Gela - Serseree Boy had 4 phones. While my friend was dating him, she THOUGHT he had only 1 - and he left it in front of her, unlocked all the time. Turns out he kept 3 phones on silent in the car and the one that was in front of her - he exchanged SIM cards and he only used it for football scores. These are Professional Assholes, not amateurs. They are predators and this society seems be be breeding more of them.

Charles Schell said...

But isn't it a question of caveat emptor? You should be aware of who you are giving your heart to before presenting it. If you think he is a scuzzlebucket -- he probably is.

Desert Girl said...

Traveler -

I swearaGod these guys are such predators that you can't even tell. Serseree is my friend and he had me totally bamboozled for months. I thought he was just the caring, sweet, teddy-bear type searching for the right woman - which is WHY I introduced him to my best friend. What a fiasco that has turned out to be.

These guys are con artists. It isn't like you can call a PI in Kuwait and have them start doing background investigations on them (it's illegal here. I checked)... and trust me, that is NOT something that I haven't done in the States.

Charles Schell said...

I have no doubt that you have done that. BTW all that stuff about me being a high end art thief is a LIE. That copy of Edvard Munch's "Scream" was on my wall BEFORE my weekend in Sweden when it was last stolen. Also, I did NOT have anything to do with the downfall of the metric system in the US.

Gela said...

Traveler,

I certainly agree with the "caveat emptor" part. But like DG said, these guys are con artists who treat you like a queen. The trouble is, they treat EVERY woman they're with like that. I normally am a pretty good judge of character, but they can be so charming that it's easy to fall under their spell.

Expat and the City said...

I also have friends here just like him. They are all brothers or cousins and have probably been with more women than Gene Simmons.
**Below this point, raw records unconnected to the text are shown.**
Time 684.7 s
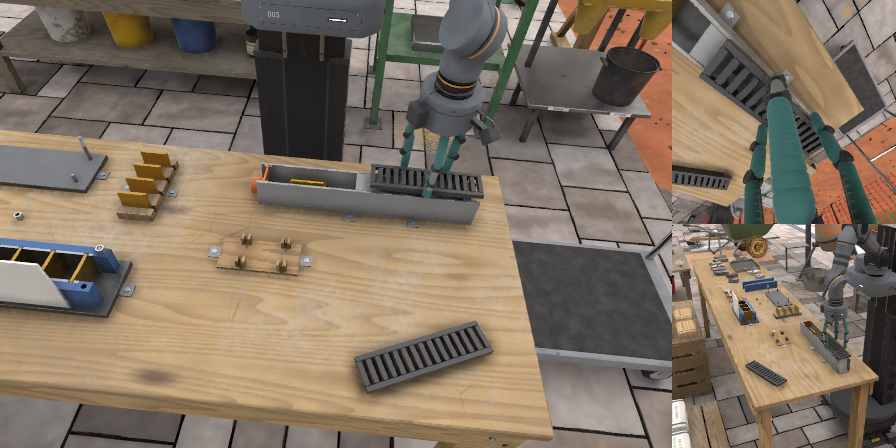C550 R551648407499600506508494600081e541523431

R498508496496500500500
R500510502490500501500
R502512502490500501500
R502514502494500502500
They frequently beg me to introduce them to newbie & naive American girls. There's no way in Hell! They're great friends but total playboys. The few decent single men that I've met here were introduced to my friends. There are some really wonderful men in Kuwait but it's just not easy to find them.
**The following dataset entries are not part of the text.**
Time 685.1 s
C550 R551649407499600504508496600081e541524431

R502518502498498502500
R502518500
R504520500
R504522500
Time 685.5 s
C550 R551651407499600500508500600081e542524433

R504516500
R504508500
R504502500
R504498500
Expat and the City said...

Also some advice to newbie Western Girls: don't put out! Time is the key to knowing whether the guy is in to you or just wants to get into your pants. Most just want fun before they marry a local. They want to date "free girls". If that's what you are seeking then you'll be happy here. If you want marriage then you should never surrender the booty (in most cases). No games just be a lady and demand to be treated like one.

Charles Schell said...

All right. I'll take your advice. But it is a lot more fun putting out to all those cute Kuwaiti girls.